Compile-time class instances

bearophile bearophileHUGS at lycos.com
Sat Apr 3 17:32:50 PDT 2010


This is a (possibly silly) idea for a low-priority enhancement, to allow the allocation of class instances at compile-time. This can be useful because their creation time can be moved from run-time to compile-time.

When a class is instantiated at compile-time, it can be used and it can even get garbage collected. When the compile-time computation ends, the compile-time GC must collect all unused class instances (otherwise you can't tell what class instance the compiled program will contain. The compile-time GC can be a reference counter too, that is more deterministic) and put the active ones in a data segment of the binary.

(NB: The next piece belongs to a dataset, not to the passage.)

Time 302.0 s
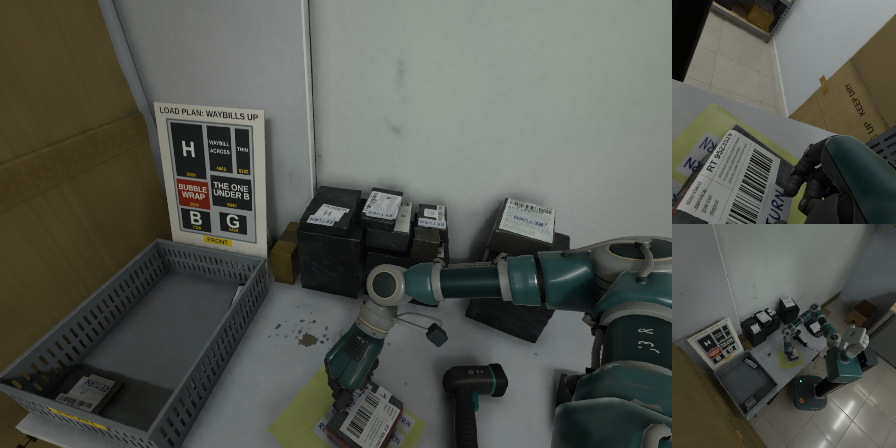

If a class instance is mutable, but the data segment is read-only, then at the start of run time the runtime has to copy it into the heap and to update the internal pointers and references.

To reduce implementation complexity, the compile-time class instances can be immutable only, so there's no need to copy them to the heap and change the pointers. If the the class instance is immutable but its reference is mutable then the class instance may need a mutable boolean somewhere to tell if it's it's garbage-collected at runtime (because it can't be really deleted from the ROM).

I am probably missing some things, and this idea can be too much complex to implement for its perceived usefulness (and I will remove bug 4047 now).